A FIL DI RETE
Gene Gnocchi e la leggerezza dei comici nei talk politici
Perché appare così necessaria la presenza del comico nei talk d’approfondimento? Le risposte sono abbastanza scontate. È un momento di alleggerimento, è un momento in cui il politico presente in studio viene preso per i fondelli, è il momento, nel migliore dei casi, in cui alla politica «vera» viene contrapposta la politica immaginaria, quella cresciuta sul terreno dell’ironia e del paradosso, spesso capace di ridare agli ospiti la qualità di cui più difettano: la fantasia.
Inutile pensare ai late show americani, ai Jon Stewart, ai Stephen Colbert, ai Jimmy Fallon. Appartengono a un’altra cultura del talk, a un’altra tv. Seguendo l’intervento di Gene Gnocchi a «diMartedì», il programma di Giovanni Floris, mi è parso di scoprire un’altra funzione del comico: offrire un lasciapassare all’ospite preso di mira, una sorta di sdoganamento (La7, martedì, ore 21,20). Le cose sono andate così. All’inizio, Floris ha invitato in studio Roberto Fico del M5S. Fico era contratto, stava sulle sue, rispondeva con frasi fatte. Poi è intervenuto Gene. Sulle prime, quando le battute erano rivolte ad altri, Fico mostrava un’aria seriosa, il volto era marmoreo, impassibile a ogni sollecitazione.

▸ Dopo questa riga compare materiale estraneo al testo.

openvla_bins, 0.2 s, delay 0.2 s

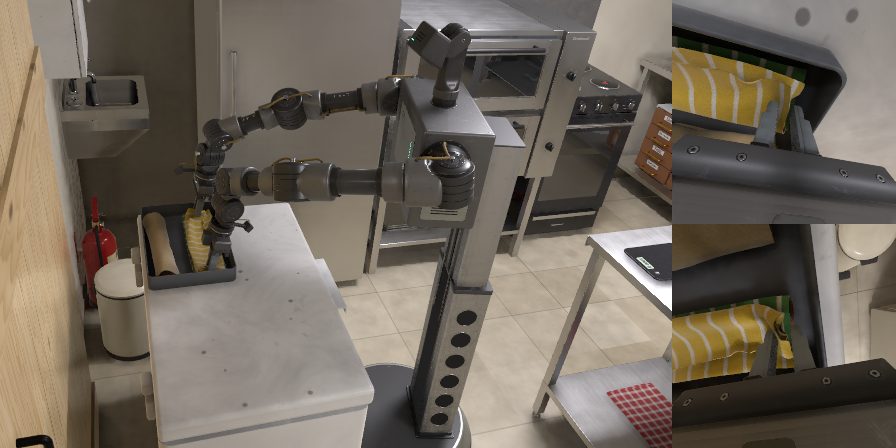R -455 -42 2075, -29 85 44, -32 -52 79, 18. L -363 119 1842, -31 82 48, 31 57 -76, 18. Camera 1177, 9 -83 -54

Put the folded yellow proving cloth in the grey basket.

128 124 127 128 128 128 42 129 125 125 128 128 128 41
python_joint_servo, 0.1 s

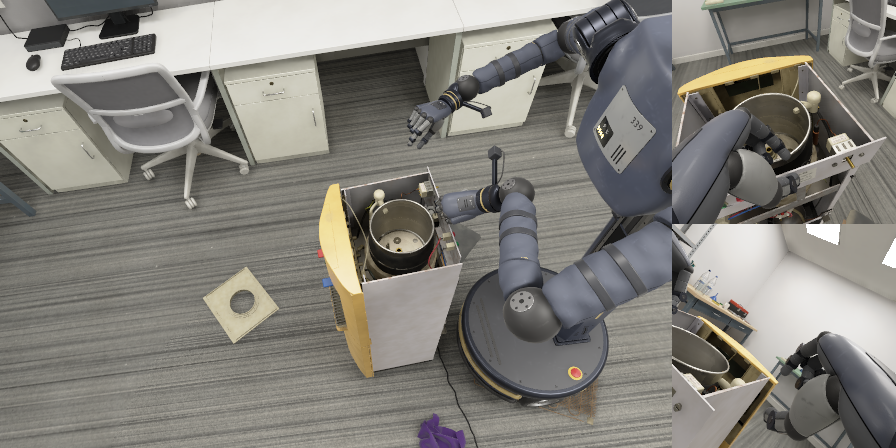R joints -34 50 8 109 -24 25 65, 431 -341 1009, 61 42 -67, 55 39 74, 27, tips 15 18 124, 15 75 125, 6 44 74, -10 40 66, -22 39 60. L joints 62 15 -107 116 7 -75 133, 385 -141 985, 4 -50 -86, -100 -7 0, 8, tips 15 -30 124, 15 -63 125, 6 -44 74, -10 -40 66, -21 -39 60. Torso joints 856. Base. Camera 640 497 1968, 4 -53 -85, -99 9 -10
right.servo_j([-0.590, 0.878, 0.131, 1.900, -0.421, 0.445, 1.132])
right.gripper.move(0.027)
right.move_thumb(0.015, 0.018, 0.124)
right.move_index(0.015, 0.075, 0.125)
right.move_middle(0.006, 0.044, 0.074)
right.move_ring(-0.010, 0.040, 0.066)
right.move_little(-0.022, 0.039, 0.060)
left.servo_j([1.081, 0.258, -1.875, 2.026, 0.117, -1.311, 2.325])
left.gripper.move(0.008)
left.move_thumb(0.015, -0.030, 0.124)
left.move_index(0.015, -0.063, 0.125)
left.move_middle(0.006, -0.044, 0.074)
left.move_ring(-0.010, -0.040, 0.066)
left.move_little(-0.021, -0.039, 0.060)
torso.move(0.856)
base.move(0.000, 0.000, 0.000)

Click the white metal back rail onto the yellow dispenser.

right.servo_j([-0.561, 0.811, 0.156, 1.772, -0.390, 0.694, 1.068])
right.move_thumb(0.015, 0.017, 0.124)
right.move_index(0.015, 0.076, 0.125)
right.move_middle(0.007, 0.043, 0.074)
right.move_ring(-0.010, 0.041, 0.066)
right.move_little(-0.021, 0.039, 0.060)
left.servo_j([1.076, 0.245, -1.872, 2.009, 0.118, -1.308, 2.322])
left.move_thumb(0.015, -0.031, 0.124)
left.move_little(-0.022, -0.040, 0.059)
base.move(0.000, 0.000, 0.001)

E la regia faceva bene a inquadrarlo di continuo.
Poi Gene lo ha preso di mira, simpaticamente, parlando di un profumo «Figò», mettendo alla berlina Ale Di Battista e altre cose del genere. E lui si è sciolto in una risata liberatoria. Siccome la tv generalista ha definitivamente traslocato la politica dai territori della società «reale» allo spazio mediatico, assegnandosi la gestione della sfera pubblica attraverso i suoi format, ecco che la «copertina» comica diventa doverosa.
Dal momento che Fico si è messo a ridere è come se fosse stato legittimato a partecipare al dibattito: «vieni avanti, anche tu sei dei nostri». Solo nella chiamata a correo troviamo il fondamento vero della comicità e della politica.